Bystro is an instrument for scientific and clinical research pertaining to human health. As such, it's important to be able to write software that is both (1) correct and (2) demonstrates assurances of its correctness. While there is in general no silver bullet for assuring the correctness of complex programs, software testing is a widely-adopted strategy for increasing software reliability, affording:
- proofs of correctness for example input-output pairs or even entire properties of functions
- protection against regressions
- executable documentation
- human-readable examples of API usage
- stronger incentives for effective design
- faster and more effective code reviews
- increased velocity in debugging 1
Testing is often perceived to be a laborious chore, a consideration that can be postponed until after the real work of developing application code is complete.
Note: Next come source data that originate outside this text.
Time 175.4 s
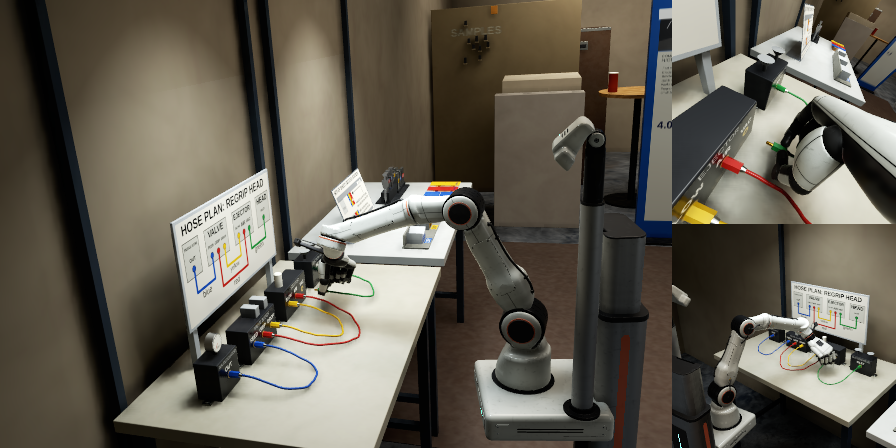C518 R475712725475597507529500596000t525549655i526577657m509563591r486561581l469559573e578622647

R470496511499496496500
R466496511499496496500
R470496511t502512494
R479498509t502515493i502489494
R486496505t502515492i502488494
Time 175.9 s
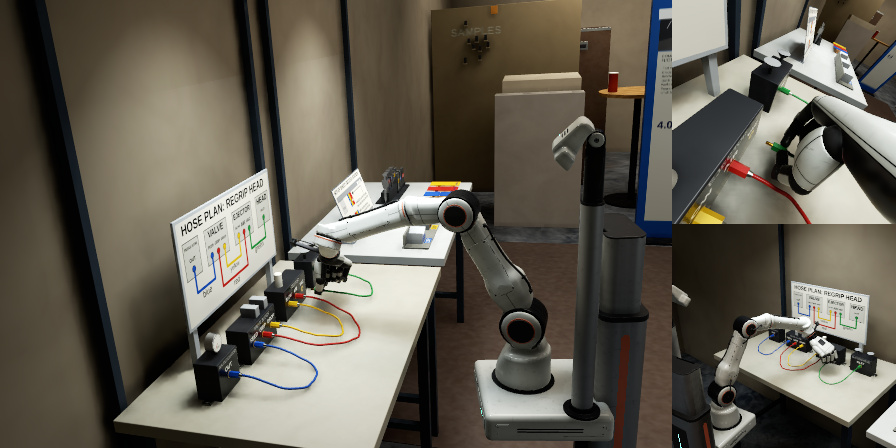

This sentiment is sometimes reinforced by the notion that, as intelligent people, we can simply see for ourselves that our code is correct without need for testing. This sentiment is undercut by the following observations:
- It is often not complex algorithmic errors that lead to software faults, but simple errors like typos and "thinkos" that lead to the most pernicious software faults.
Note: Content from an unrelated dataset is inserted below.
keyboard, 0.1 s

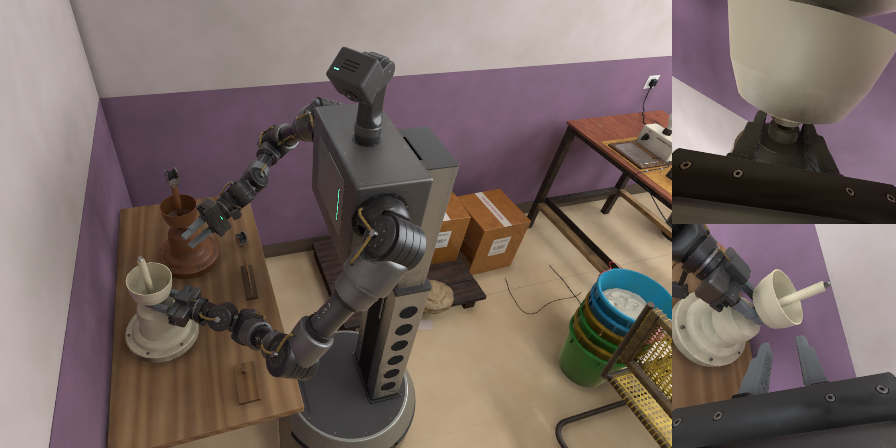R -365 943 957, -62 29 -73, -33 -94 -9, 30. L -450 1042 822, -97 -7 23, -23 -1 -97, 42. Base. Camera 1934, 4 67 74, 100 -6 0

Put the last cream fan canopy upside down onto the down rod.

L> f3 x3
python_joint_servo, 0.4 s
- Even if we can verify the correctness of our own code, we can't verify that it remains correct whenever code is modified. Those modifications may come from the module under test, another module within Bystro, or a library outside of Bystro entirely.
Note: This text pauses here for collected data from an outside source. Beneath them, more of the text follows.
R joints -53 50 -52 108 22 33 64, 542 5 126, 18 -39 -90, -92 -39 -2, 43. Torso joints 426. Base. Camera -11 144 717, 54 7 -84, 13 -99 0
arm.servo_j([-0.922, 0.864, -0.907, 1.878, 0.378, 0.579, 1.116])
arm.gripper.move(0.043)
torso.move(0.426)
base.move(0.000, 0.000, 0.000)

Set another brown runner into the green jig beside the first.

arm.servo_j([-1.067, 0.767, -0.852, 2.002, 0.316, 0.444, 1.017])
- Software, like any complex system, is subject to emergence, where the system exhibits behaviors at one level of organization that are essentially unpredictable in principle from analysis of the levels below. At some level of complexity, the only practical assurance of correctness is empirical testing.
Reluctance to perform testing can lead to the following organizational equilibrium:
- low test coverage
- a test suite that doesn't afford much benefit
- code that is difficult to test
- unfamiliarity with efficient testing workflows leading to high perceived costs of writing tests
- psychological reluctance / unease with working on the codebase
But there is another equilibrium where the following conditions hold:
- high test coverage
- a test suite that assures many software properties
- code that's easy to test
- familiarity with efficient testing workflows, leading low perceived cost of testing and interactive development
- psychological confidence for modifying code
The latter state is generally preferable to the former, especially for long-running projects where multiple authors will collaborate to produce multiple versions of a program over time.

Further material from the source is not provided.